Classic randomizer videos often show a Kanto game overflowing with monsters from every later generation. That raises a natural question: is this just visual chaos, or is there a logic behind how different generations are mixed? In practice, most tools follow a few predictable patterns that keep runs wild but still playable.

At the simplest level, a randomizer replaces each encounter table with a pool of candidate species. Many tools let you decide whether that pool pulls from a single region, multiple generations, or the entire National Pokédex. Some also offer balance options—only swapping early routes with basic-stage Pokémon, for example—so you do not run into a level 3 legendary every time you step into the grass.

Things get more interesting when the randomizer respects evolution lines and types.

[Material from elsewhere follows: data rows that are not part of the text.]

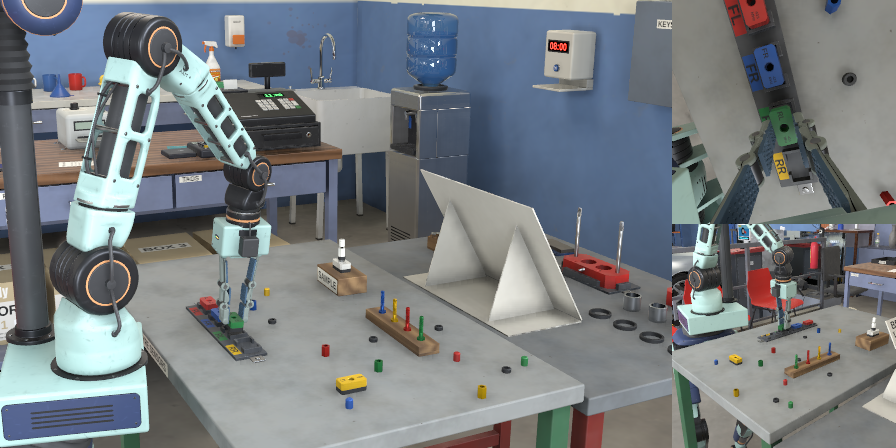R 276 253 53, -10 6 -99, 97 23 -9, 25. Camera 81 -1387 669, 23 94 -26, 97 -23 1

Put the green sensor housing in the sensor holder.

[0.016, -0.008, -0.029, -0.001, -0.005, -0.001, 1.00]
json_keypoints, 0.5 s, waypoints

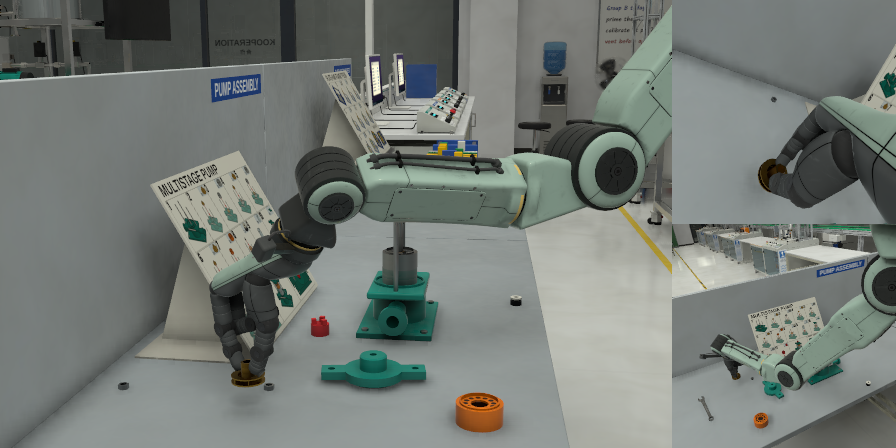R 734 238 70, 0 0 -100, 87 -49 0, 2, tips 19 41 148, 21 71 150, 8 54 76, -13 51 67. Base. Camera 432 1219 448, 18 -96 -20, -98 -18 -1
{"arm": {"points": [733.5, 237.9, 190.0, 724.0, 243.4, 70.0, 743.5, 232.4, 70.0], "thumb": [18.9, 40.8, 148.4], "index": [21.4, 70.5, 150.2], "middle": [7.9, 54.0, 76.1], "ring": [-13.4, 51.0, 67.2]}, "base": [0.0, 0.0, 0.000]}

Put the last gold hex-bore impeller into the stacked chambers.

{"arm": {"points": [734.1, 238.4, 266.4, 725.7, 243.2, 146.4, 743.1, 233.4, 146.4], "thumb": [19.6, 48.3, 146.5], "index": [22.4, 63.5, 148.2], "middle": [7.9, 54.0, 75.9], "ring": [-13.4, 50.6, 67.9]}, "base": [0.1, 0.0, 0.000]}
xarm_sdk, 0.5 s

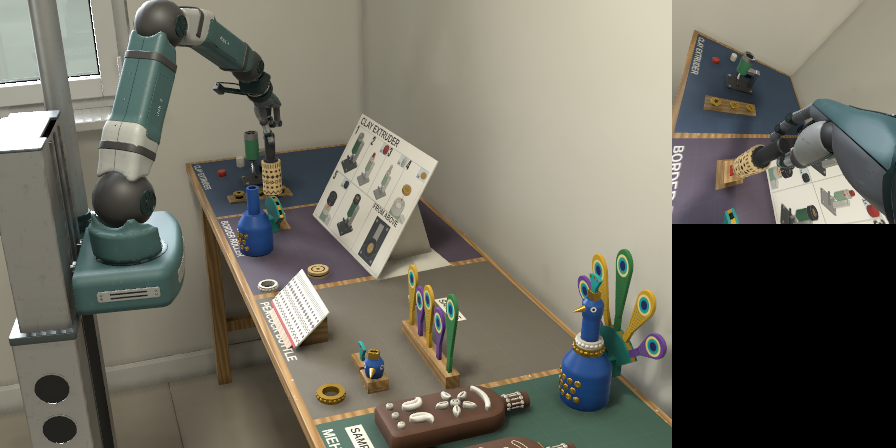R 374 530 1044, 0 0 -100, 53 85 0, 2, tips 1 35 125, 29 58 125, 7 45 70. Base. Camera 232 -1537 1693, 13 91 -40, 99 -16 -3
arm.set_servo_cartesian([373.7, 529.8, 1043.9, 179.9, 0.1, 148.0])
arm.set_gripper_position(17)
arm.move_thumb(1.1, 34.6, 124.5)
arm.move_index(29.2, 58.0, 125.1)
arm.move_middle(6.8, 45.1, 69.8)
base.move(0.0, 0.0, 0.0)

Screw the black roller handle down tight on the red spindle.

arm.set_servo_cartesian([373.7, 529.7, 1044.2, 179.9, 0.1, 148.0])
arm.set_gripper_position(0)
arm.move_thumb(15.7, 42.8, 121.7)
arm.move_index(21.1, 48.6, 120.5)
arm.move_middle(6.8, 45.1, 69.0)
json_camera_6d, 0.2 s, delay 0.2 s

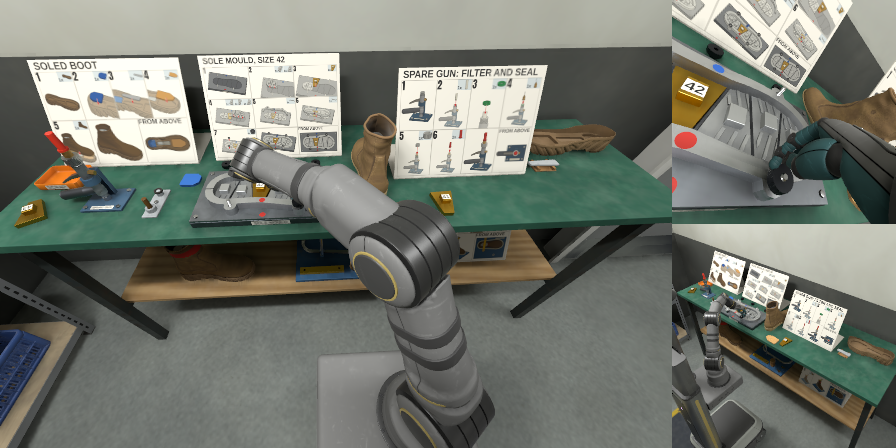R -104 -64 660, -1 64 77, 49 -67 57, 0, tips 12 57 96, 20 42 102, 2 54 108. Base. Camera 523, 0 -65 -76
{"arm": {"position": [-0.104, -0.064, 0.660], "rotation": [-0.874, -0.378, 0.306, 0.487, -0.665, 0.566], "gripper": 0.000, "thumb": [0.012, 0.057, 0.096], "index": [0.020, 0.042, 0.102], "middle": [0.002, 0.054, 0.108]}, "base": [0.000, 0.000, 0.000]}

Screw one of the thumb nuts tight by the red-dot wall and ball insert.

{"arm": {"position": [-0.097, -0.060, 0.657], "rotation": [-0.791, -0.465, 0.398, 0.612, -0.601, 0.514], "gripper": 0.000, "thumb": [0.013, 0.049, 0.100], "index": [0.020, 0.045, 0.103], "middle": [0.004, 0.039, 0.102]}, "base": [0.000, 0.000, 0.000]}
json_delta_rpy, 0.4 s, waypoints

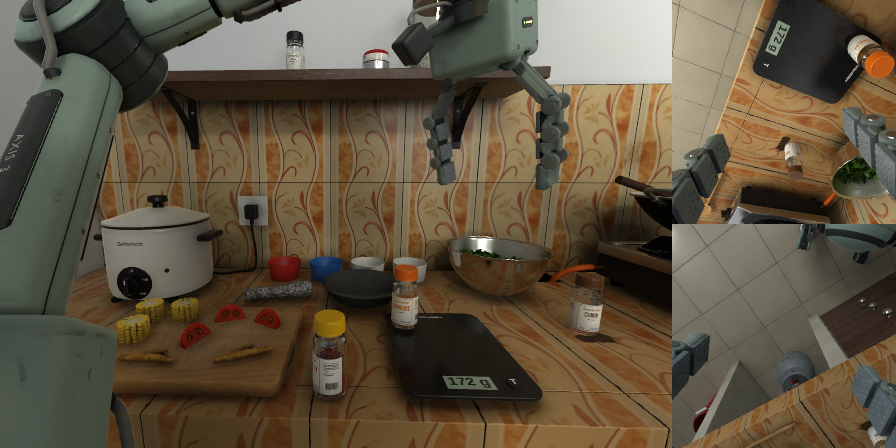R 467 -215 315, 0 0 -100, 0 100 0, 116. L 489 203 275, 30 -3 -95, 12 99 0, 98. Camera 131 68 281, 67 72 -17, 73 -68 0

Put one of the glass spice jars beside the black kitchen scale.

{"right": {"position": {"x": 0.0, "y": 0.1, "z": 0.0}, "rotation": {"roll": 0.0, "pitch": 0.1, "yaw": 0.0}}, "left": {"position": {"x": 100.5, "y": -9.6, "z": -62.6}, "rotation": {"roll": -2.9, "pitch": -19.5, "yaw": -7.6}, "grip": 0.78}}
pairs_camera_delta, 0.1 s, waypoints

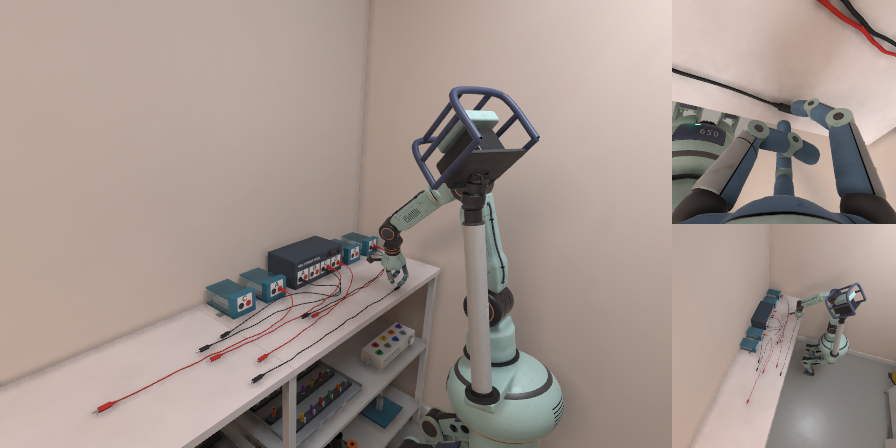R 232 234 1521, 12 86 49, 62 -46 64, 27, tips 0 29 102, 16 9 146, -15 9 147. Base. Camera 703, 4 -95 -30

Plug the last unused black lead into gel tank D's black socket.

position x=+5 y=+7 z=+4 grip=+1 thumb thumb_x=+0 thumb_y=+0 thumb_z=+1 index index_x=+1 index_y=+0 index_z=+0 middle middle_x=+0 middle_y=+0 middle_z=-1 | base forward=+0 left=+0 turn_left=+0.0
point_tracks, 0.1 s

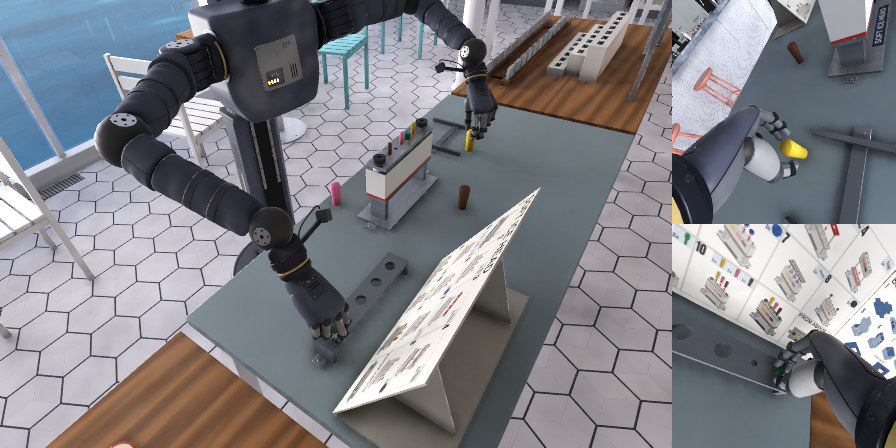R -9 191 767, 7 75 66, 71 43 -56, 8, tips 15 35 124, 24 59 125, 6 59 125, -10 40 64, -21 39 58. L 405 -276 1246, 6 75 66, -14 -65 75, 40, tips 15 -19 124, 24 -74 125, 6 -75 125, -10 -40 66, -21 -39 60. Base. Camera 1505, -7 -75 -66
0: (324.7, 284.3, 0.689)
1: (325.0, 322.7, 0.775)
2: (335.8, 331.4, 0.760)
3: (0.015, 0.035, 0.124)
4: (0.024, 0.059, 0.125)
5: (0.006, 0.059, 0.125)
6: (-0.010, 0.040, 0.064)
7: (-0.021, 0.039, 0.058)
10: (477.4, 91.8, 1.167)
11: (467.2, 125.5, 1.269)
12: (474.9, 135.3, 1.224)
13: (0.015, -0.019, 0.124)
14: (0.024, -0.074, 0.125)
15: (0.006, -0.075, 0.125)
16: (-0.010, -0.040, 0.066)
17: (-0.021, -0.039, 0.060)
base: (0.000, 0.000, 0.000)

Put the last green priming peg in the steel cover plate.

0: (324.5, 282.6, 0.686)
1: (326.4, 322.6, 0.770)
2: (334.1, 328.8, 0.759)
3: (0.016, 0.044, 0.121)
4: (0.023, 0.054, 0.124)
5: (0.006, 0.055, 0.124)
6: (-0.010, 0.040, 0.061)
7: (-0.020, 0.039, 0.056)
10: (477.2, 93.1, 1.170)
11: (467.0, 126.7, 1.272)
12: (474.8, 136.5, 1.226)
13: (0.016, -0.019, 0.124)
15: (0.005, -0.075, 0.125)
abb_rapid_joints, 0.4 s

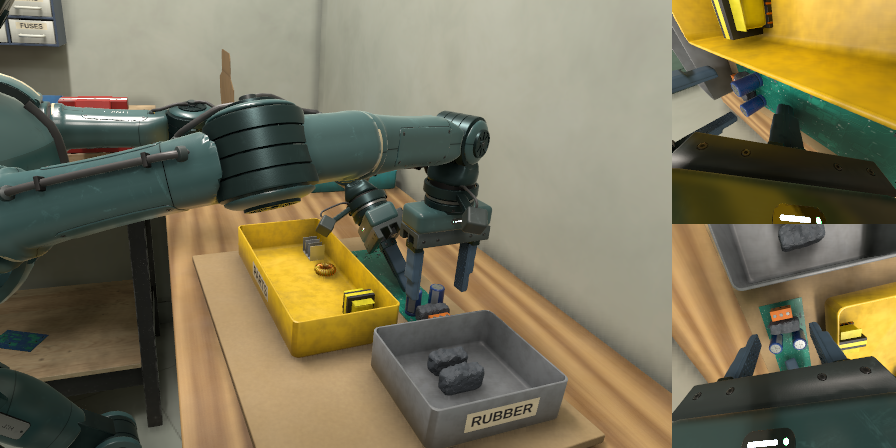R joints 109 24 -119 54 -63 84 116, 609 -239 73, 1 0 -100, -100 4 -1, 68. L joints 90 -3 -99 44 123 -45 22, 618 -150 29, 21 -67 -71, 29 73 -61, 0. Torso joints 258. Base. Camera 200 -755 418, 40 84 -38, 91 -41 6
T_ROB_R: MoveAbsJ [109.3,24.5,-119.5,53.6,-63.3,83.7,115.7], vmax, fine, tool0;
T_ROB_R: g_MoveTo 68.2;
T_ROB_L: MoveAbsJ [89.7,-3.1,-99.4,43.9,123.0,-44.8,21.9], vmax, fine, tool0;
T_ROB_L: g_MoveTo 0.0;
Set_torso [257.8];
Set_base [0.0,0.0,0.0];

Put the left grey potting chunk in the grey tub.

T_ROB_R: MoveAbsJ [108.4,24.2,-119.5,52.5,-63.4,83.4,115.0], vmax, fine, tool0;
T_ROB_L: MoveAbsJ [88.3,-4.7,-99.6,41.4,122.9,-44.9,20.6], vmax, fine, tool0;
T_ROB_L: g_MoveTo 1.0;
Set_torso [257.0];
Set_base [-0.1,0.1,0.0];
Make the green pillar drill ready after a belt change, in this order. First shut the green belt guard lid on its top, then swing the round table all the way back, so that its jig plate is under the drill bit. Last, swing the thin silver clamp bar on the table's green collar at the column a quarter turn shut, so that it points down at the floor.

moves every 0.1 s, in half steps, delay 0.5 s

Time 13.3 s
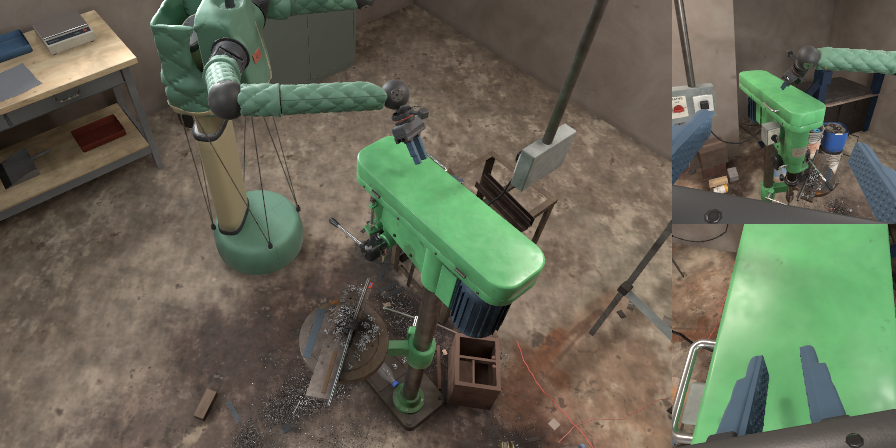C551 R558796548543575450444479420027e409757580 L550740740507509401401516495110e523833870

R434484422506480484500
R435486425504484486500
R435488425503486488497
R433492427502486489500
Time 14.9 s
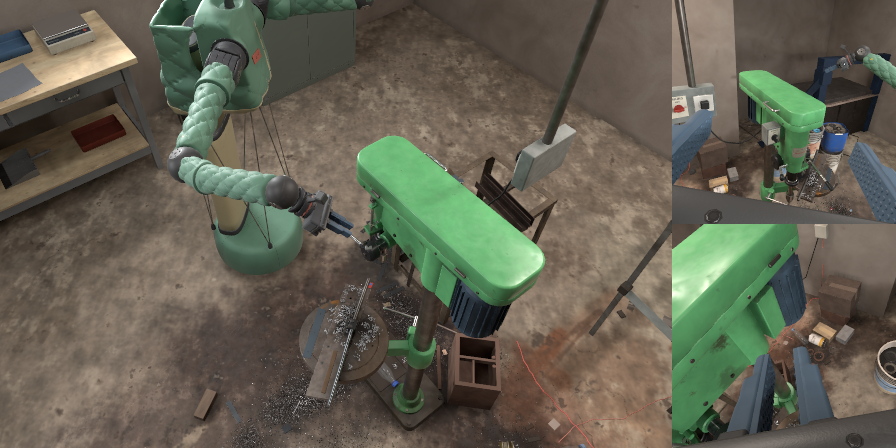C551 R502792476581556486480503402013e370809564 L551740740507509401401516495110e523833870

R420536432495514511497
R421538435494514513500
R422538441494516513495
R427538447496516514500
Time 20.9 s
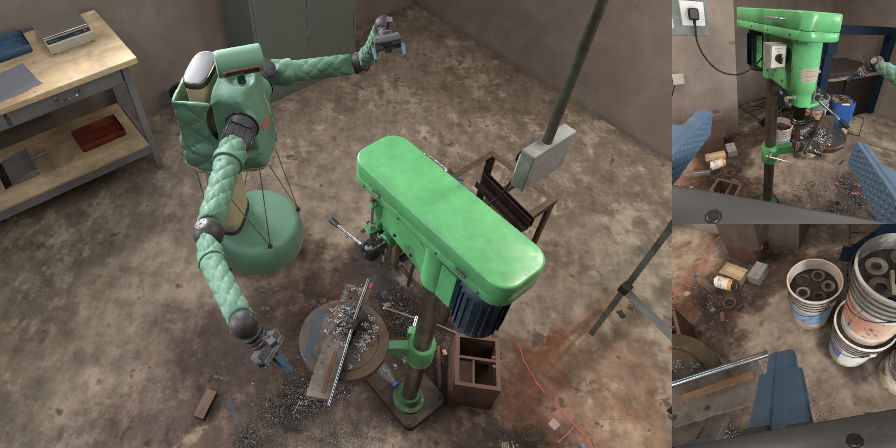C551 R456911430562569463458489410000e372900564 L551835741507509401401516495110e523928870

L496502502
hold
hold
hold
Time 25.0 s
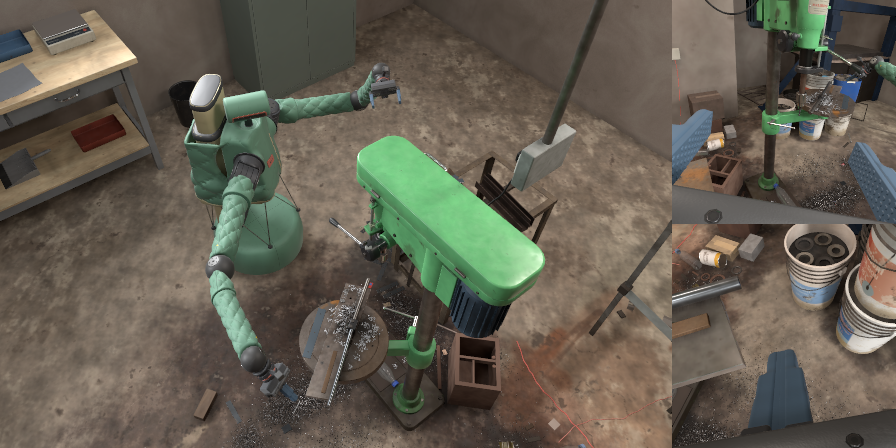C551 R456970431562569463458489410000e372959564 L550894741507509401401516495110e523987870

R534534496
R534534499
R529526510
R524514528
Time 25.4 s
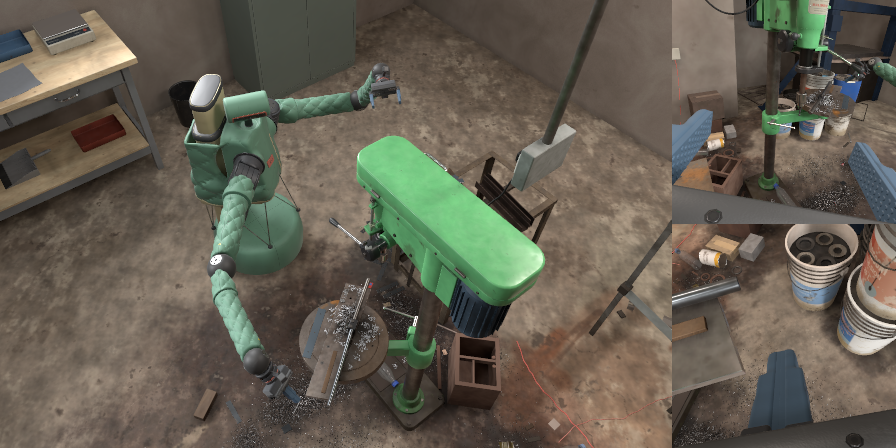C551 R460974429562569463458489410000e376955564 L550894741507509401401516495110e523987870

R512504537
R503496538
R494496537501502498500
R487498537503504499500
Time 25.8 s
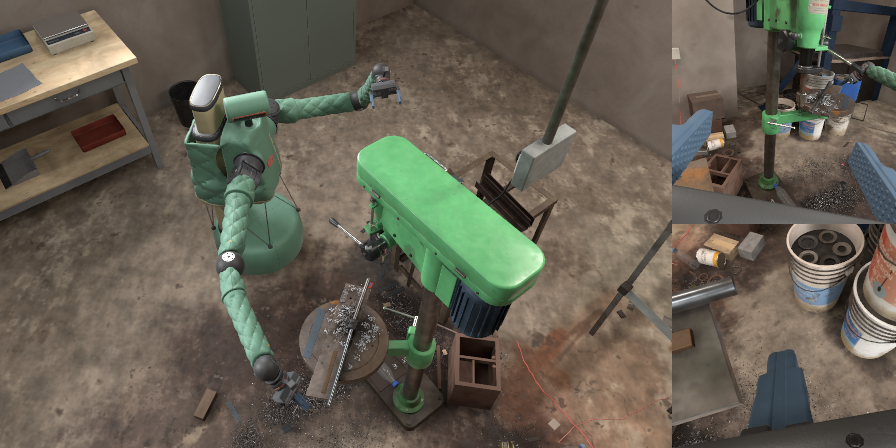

For instance, it might guarantee that if you find a random Ralts, you can still obtain a Gardevoir or Gallade later, or that trainers using mono-type teams stay roughly on-theme. This is where multi-generation support shines: mixing regional variants and cross-gen evolutions makes the world feel fresh without completely abandoning structure.

PokeSuite leans into this philosophy by giving you fine-grained control over which Pokémon can appear in your own generators. On the home page and in tools like the wheel, you can filter by generation, region, or type before rolling. Instead of a single chaotic “all gens” mode, you can create curated pools—only Hisuian forms, only Pokémon from your childhood generation, or only fully evolved threats for late game challenges.

The bottom line is that good randomizers absolutely use different generations, but they do so with guardrails. By controlling which species are allowed and how they scale, they keep playthroughs surprising without turning every route into pure nonsense. The more knobs a tool gives you to tune that experience, the easier it is to design runs that feel like your own personal remix of the series.